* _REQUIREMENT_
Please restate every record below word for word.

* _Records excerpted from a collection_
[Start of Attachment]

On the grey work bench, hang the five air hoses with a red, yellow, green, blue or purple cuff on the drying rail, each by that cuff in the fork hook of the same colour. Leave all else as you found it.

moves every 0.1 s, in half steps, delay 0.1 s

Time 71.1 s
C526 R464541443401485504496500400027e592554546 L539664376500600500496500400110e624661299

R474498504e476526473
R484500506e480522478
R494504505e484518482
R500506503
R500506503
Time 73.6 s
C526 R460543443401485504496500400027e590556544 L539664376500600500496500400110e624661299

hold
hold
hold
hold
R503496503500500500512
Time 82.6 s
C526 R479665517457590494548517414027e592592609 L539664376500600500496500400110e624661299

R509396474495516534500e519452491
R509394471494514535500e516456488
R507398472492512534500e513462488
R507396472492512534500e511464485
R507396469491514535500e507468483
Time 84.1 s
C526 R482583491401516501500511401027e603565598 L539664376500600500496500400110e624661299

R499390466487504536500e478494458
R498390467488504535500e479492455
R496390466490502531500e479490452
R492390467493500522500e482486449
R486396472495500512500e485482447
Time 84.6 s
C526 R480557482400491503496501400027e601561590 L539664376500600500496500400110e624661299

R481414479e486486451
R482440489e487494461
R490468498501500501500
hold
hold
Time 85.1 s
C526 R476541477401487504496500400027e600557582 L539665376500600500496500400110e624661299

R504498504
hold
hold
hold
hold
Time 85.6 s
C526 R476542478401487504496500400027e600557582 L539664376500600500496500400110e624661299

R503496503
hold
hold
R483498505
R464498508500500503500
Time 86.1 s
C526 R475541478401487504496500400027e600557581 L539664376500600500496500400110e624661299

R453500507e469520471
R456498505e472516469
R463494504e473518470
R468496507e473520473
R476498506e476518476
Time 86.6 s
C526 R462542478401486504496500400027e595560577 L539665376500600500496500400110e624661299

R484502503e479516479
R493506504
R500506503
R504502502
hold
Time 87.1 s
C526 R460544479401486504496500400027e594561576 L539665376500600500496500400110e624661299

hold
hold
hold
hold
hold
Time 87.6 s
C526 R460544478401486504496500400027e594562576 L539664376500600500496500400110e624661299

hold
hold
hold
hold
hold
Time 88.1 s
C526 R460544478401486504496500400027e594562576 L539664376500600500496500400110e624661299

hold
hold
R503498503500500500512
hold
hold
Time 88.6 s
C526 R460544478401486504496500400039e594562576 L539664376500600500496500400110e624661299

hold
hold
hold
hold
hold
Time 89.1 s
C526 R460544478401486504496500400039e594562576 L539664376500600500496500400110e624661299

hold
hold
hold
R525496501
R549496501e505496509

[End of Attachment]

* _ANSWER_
On the grey work bench, hang the five air hoses with a red, yellow, green, blue or purple cuff on the drying rail, each by that cuff in the fork hook of the same colour. Leave all else as you found it.

moves every 0.1 s, in half steps, delay 0.1 s

Time 71.1 s
C526 R464541443401485504496500400027e592554546 L539664376500600500496500400110e624661299

R474498504e476526473
R484500506e480522478
R494504505e484518482
R500506503
R500506503
Time 73.6 s
C526 R460543443401485504496500400027e590556544 L539664376500600500496500400110e624661299

hold
hold
hold
hold
R503496503500500500512
Time 82.6 s
C526 R479665517457590494548517414027e592592609 L539664376500600500496500400110e624661299

R509396474495516534500e519452491
R509394471494514535500e516456488
R507398472492512534500e513462488
R507396472492512534500e511464485
R507396469491514535500e507468483
Time 84.1 s
C526 R482583491401516501500511401027e603565598 L539664376500600500496500400110e624661299

R499390466487504536500e478494458
R498390467488504535500e479492455
R496390466490502531500e479490452
R492390467493500522500e482486449
R486396472495500512500e485482447
Time 84.6 s
C526 R480557482400491503496501400027e601561590 L539664376500600500496500400110e624661299

R481414479e486486451
R482440489e487494461
R490468498501500501500
hold
hold
Time 85.1 s
C526 R476541477401487504496500400027e600557582 L539665376500600500496500400110e624661299

R504498504
hold
hold
hold
hold
Time 85.6 s
C526 R476542478401487504496500400027e600557582 L539664376500600500496500400110e624661299

R503496503
hold
hold
R483498505
R464498508500500503500
Time 86.1 s
C526 R475541478401487504496500400027e600557581 L539664376500600500496500400110e624661299

R453500507e469520471
R456498505e472516469
R463494504e473518470
R468496507e473520473
R476498506e476518476
Time 86.6 s
C526 R462542478401486504496500400027e595560577 L539665376500600500496500400110e624661299

R484502503e479516479
R493506504
R500506503
R504502502
hold
Time 87.1 s
C526 R460544479401486504496500400027e594561576 L539665376500600500496500400110e624661299

hold
hold
hold
hold
hold
Time 87.6 s
C526 R460544478401486504496500400027e594562576 L539664376500600500496500400110e624661299

hold
hold
hold
hold
hold
Time 88.1 s
C526 R460544478401486504496500400027e594562576 L539664376500600500496500400110e624661299

hold
hold
R503498503500500500512
hold
hold
Time 88.6 s
C526 R460544478401486504496500400039e594562576 L539664376500600500496500400110e624661299

hold
hold
hold
hold
hold
Time 89.1 s
C526 R460544478401486504496500400039e594562576 L539664376500600500496500400110e624661299

hold
hold
hold
R525496501
R549496501e505496509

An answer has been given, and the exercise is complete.